Adeptes du bio, non-utilisateurs de produits phytosanitaires, ils sont tous positifs au glyphosate avec des taux allant de 0,35 ng/ml à 2,39 ng/ml. Parmi eux, une petite fille de 4 ans, Jeanne, positive avec un taux de 1,74 ng/ml. L'Organisation mondiale de la santé préconise des taux minimums de 0,1 ng/ml.

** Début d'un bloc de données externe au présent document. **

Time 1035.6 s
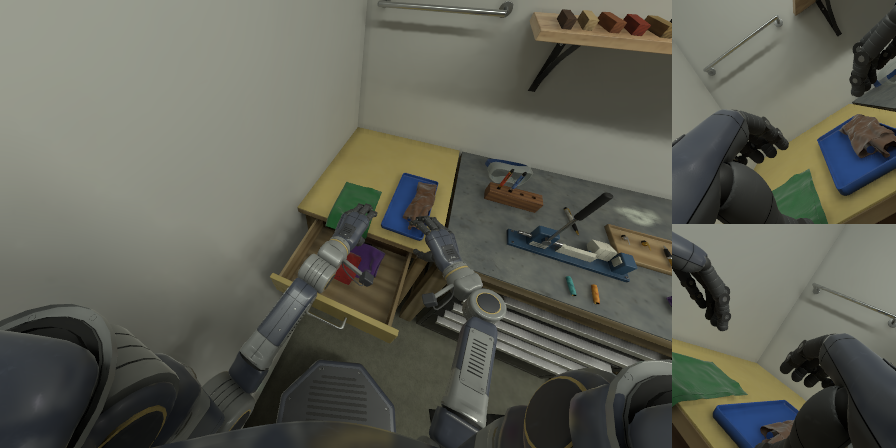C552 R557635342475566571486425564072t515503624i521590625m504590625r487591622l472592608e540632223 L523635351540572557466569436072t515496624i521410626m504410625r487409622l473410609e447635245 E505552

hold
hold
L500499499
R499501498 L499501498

"Je mange bio, je n'utilise pas de produits", confie une agricultrice bio à Saint-Senier-de-Beuvron, surprise de son taux de 1,74 ng/l. Tellement surprise qu'elle a réalisé un second test qui lui a confirmé le premier avec un taux approchant de 1,68 ng/l. "J'ai fait analyser l'eau de mon puits et il n'y a que 0,08 ng/l de molécule de glyphosate." Les résultats qui tombent à travers toute la France chez les pisseurs involontaires sont difficiles à analyser. "Dans une même famille, un homme et une femme qui vivent sous le même toit et qui mangent la même chose ne vont pas du tout présenter les mêmes résultats. C'est incompréhensible".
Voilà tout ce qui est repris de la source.